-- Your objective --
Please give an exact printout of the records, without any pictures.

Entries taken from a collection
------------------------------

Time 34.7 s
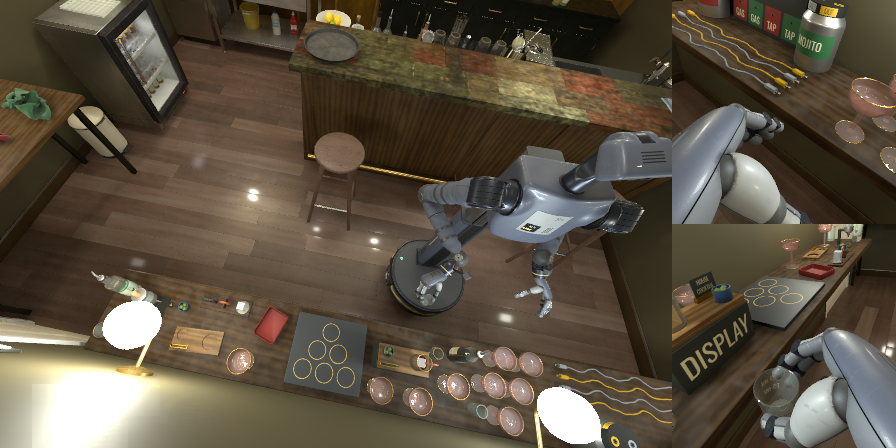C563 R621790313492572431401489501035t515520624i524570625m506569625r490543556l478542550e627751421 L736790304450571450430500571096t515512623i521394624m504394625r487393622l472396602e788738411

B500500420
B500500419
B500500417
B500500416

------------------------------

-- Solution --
Time 34.7 s
C563 R621790313492572431401489501035t515520624i524570625m506569625r490543556l478542550e627751421 L736790304450571450430500571096t515512623i521394624m504394625r487393622l472396602e788738411

B500500420
B500500419
B500500417
B500500416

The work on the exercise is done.